Recall that in the context of Java, we can think of a datatype as an interface or parent class, and of a case as a class implementing/extending the interface or parent. When using this interpretation we will call the cases "data classes", which is a bit less awkward.

On the other hand, some of the papers we will review will take another interpretation in order to produce an interesting solution.

The solution I presented last time is partial, because it is not strictly type-safe: it uses a cast.

Today, I want to look at the solutions that have been proposed in the litterature, and try to extract their guiding insights, and show their respective strengths and shortcomings.

The Contenders

While the litterature on the expression problem in Java-like object-oriented languages is surprisingly rich, I want to focus specifically on three papers which I think covers the space of interesting solutions:

Since the first paper actually presents four solutions, that gives us 6 solutions to review. I'll also throw my partial solution into the mix for comparison's sake.

The Problem's Raison d'Être: Ambiguous Call Sites

For the expression problem to be interesting at all, it has to involve ambiguous call sites: the same piece of code has to perform a method call which could be dispatched to a specialized method for any of datatype cases.

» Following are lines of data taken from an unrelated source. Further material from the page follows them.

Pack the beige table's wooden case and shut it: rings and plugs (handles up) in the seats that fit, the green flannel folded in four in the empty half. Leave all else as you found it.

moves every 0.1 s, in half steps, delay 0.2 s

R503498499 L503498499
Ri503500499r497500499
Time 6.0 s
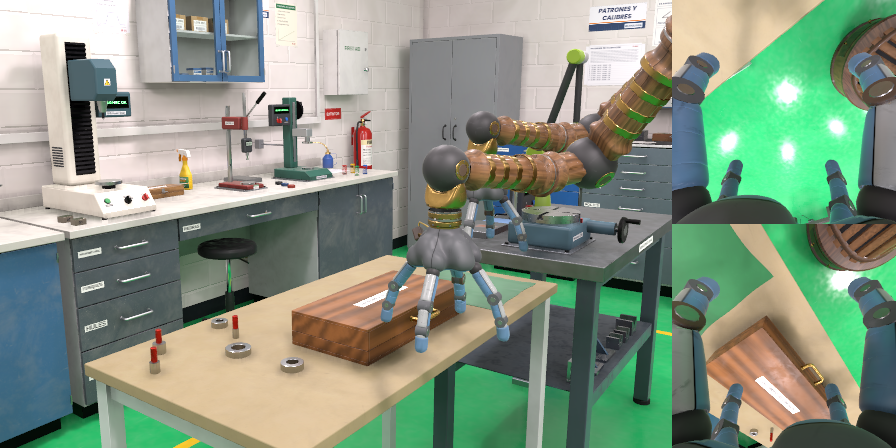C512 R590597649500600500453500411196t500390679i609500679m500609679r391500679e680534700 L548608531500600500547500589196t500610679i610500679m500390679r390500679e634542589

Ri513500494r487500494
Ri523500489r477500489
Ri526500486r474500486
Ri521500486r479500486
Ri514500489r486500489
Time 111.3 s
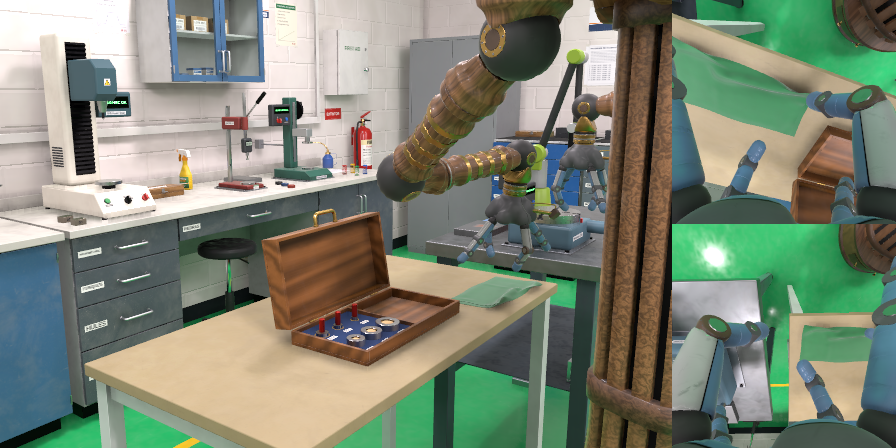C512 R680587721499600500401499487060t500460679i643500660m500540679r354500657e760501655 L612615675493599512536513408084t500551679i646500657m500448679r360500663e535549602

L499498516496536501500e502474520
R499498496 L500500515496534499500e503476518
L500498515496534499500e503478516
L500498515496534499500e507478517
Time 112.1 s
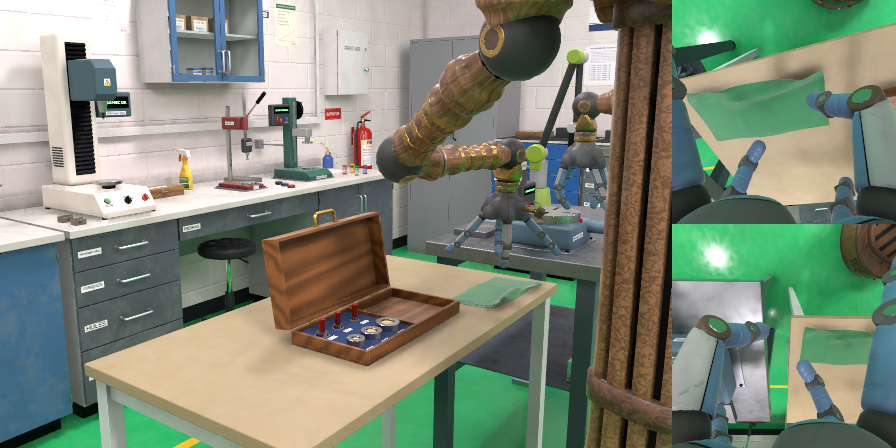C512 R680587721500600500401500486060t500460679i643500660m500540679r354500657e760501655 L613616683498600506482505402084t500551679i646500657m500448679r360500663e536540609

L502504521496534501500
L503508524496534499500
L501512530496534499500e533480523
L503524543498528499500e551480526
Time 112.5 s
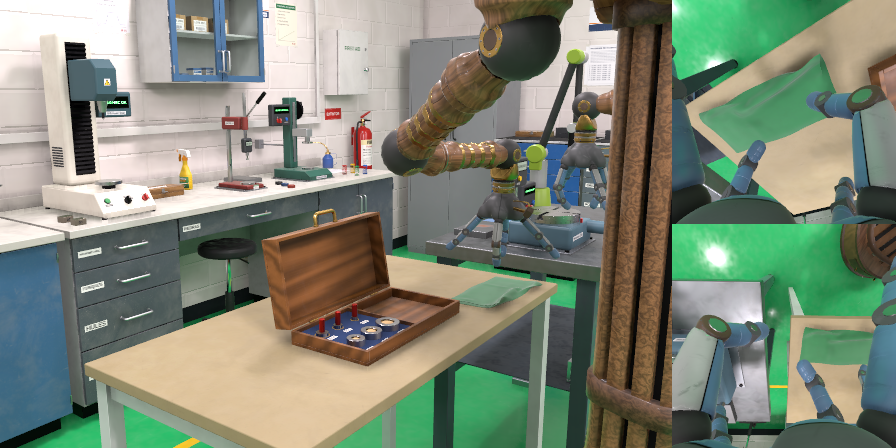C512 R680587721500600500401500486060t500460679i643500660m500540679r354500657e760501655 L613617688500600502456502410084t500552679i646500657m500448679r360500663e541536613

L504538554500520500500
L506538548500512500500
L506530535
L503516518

Said otherwise, if every piece of code is statically typed and doesn't involve any kind of polymorphism (e.g. inheritance or generics), then plain static overloading is enough, and you don't have a problem in the first place.

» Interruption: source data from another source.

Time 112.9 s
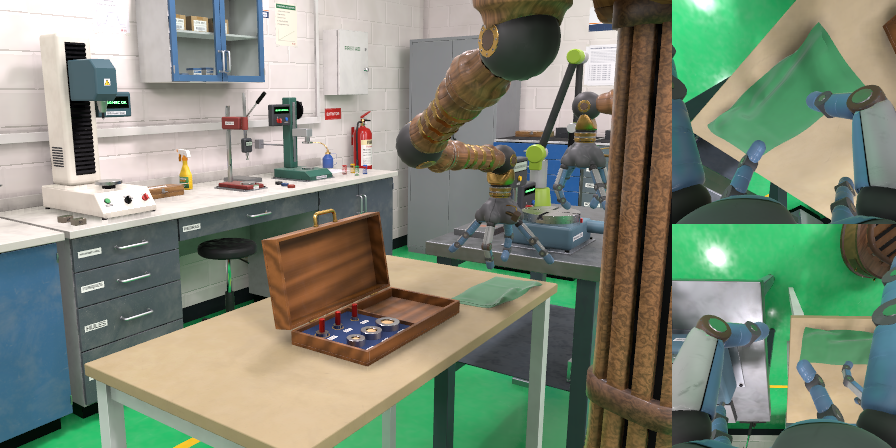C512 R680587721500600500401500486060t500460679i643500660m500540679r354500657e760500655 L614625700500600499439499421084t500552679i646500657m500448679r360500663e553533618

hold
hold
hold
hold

Therefore, to build a type-safe solution to the expression problem, two big avenues are open.

The first one has to be built into the compiler: the compiler will check that implementations of operations (which can be added by anyone, not just the original author of the datatype) exist for every data class. But this doesn't seem to exist. I said as much in the previous post:

In theory, there is nothing that prevents solving the expression problem at the language level. In an ideal world, we'd just be able to add abstract extension methods that have to be implemented for all classes implementing the interface. The linker would then verify that these methods were implemented for all such classes, and generate the proper virtual method tables. But no such object-oriented language exists.

The second avenue is to somehow carry the specialized implementation to the call sites. This is what every solution in the litterature does, each in its own way.

That is also how typeclasses work in Haskell. In this case, it's the typeclass instances that carry the operation's implementation to the call site.

In light of this, the statement of the expression problem is somewhat problematic, because it doesn't specify which shape the ambiguous call sites can take.

But I can think of two very interesting examples.

The first one is to apply one of the specialized methods on a list of data class instances, whose exact type is not known (said otherwise, which just know they are instances of the datatype).

Sadly, no type-safe solution in the litterature can do that. Our solution can, but again, it isn't type safe.

Interestingly, Haskell can do this only if using a compiler extension introducing existential types. An existential type is basically just a pair of a type and its associated typeclass instance for a given typeclass. The existential type just says "here is an instance of something that has an instance for the given typeclass". Then you have to use a list of existentially-typed values — which crucially you mean you can't reuse a pre-existing list that isn't existentially-typed. There has to be a way to (statically) retrieve the correct typeclass instance when constructing the list.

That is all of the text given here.